Second, there is an American Jewish tradition of supporting adult children through more years of education (including unpaid internships) than is standard in other U.S. cultural communities, even at comparable parental income levels. Some connect it to the yeshiva tradition in Eastern Europe, where supporting a scholar who never holds down a job was a matter of pride for an extended family. Why this tradition stuck over the generations even among the nonreligious is an interesting question. Both Chandra and Monica were still apparently supported by their parents well into their mid-twenties.

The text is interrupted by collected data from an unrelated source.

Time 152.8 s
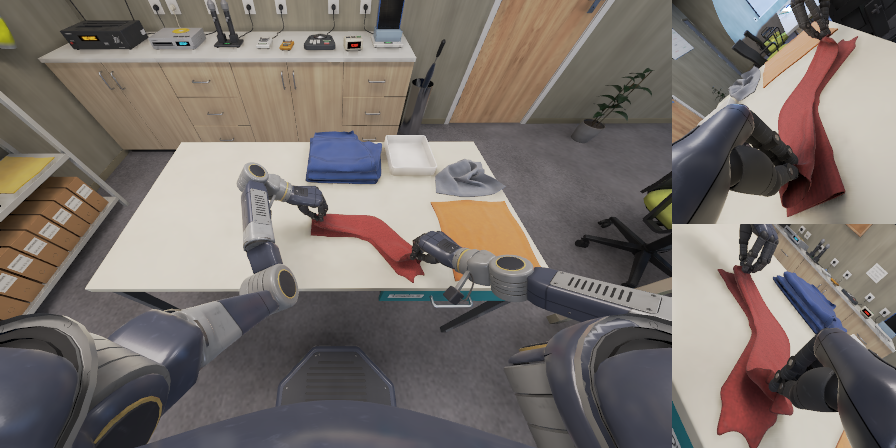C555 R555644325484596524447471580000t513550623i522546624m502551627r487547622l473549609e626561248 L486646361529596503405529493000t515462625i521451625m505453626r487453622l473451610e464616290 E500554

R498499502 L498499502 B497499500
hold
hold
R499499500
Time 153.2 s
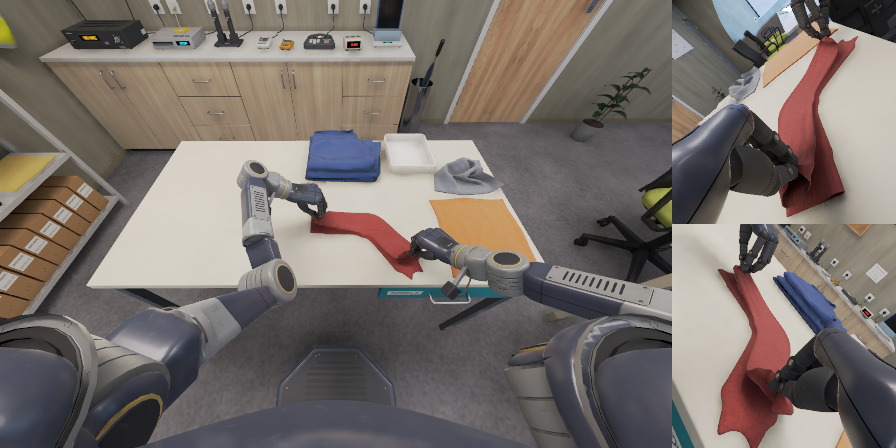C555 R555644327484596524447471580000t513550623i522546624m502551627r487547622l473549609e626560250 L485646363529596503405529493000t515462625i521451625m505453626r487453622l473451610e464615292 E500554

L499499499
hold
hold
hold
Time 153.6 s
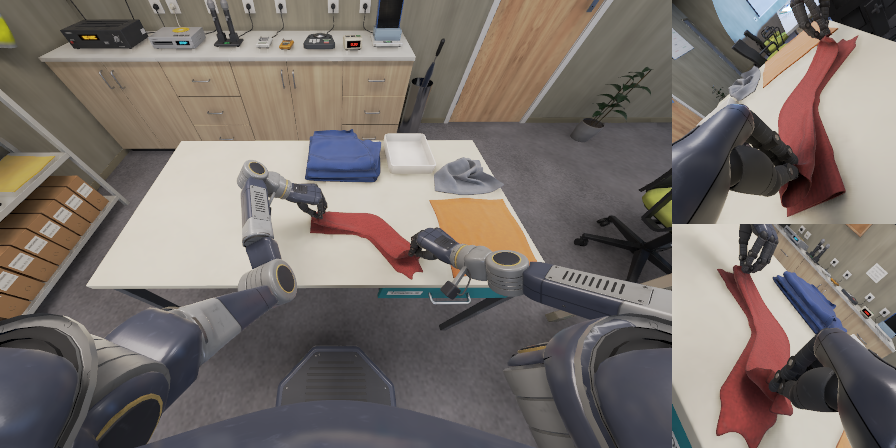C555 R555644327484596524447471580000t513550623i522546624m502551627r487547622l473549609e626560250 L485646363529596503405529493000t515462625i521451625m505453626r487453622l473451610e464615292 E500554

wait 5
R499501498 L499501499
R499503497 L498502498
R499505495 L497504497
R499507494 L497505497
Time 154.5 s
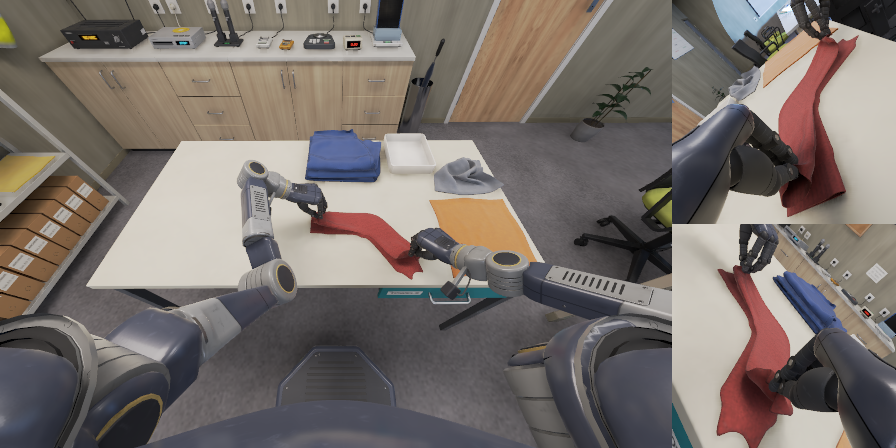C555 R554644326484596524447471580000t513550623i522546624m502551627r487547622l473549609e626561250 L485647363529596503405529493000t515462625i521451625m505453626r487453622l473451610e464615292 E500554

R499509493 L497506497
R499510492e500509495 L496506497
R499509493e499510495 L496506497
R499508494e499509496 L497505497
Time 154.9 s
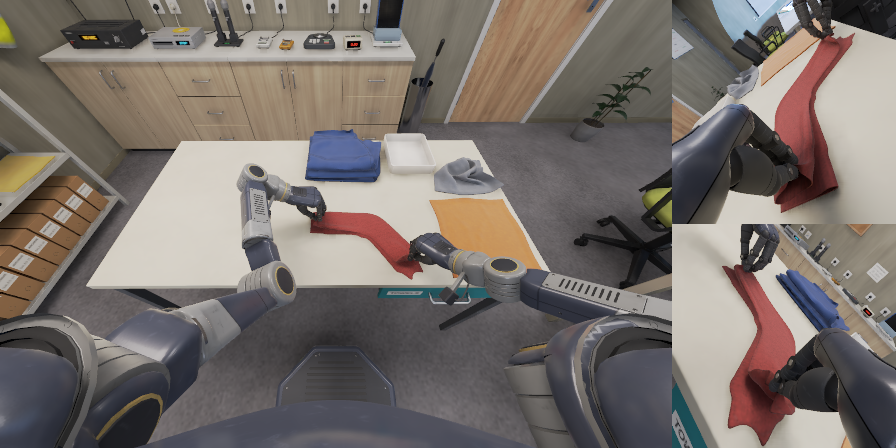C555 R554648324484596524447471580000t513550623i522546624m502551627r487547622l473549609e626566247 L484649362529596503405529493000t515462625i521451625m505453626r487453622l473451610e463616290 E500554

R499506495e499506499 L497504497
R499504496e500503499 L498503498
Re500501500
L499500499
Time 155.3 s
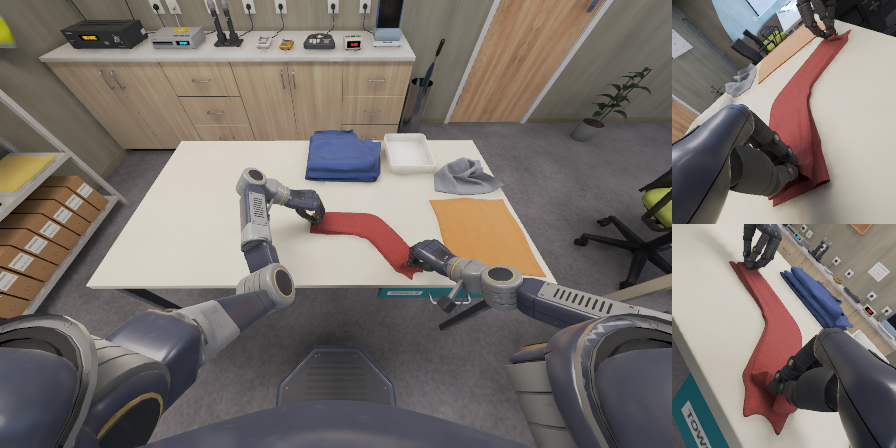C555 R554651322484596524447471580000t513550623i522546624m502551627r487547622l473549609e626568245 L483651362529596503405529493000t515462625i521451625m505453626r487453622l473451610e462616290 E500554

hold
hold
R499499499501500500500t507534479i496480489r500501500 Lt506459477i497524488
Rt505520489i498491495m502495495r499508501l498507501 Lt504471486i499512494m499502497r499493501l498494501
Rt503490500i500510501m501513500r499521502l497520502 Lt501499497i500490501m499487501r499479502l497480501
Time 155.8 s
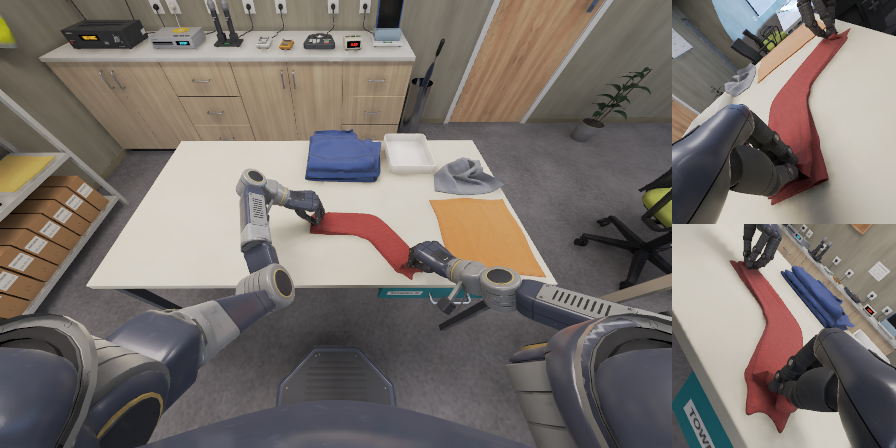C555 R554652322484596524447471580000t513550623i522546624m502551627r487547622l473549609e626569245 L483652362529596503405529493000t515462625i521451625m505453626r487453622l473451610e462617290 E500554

Put these factors together, and a high proportion of young democratic DC interns are Jewish. It's not a surprise that some of the women get involved with the bosses.
This pop sociology comes from the inside, as I was young and Jewish in the DC intern world myself once, and later a parentally-supported Jewish law student.
--Arthur Stock
(To reply, click here.)
As I see it this "Breakfast Table" manages to give any Frayster a choice of ticking time bombs to try and disarm (or throw at other Fraysters). First, a discussion of the sexual mores of Jewish women. While I have identified a Jewish conspiracy to take all my money and life-force, the conspiracy appears limited to my wife and children. Moreover, a first person comment on whether I think Jewish women are easy for Presbyterian men, would leave me in a deeply compromised position if my wife read it. So I will boldly leave this issue alone. The raising of the second issue reminds me of a little boy who has forgotten what happens when you hit a hornets nest with a stick. So I will simply confine myself to saying that Republicans are low-life fascists who don't deserve to ever hold office in a free country.
--Neill Hamilton
(To reply, click here.)
It doesn't help anybody to understand these situations by pretending that the women involved were empty little china dolls broken by big, bad men. I don't know what the deal is with Levy and Condit, but anyone who read that turgid Starr report saw that Monica Lewinsky was a participant, not a puppet, in what happened.
There are women who are attracted to power, and there are women who play on the shortcomings of powerful men for their own reasons. To suppose otherwise is to deny them the very three-dimensional existence that women's empowerment is supposed to provide. To suppose otherwise is to do a shocking disservice to the thousands of young women who cycle through Washington, DC, every year, working hard and getting ahead and never once thinking that it would be all right to sleep with a married man who insisted you not bring ID on your "dates."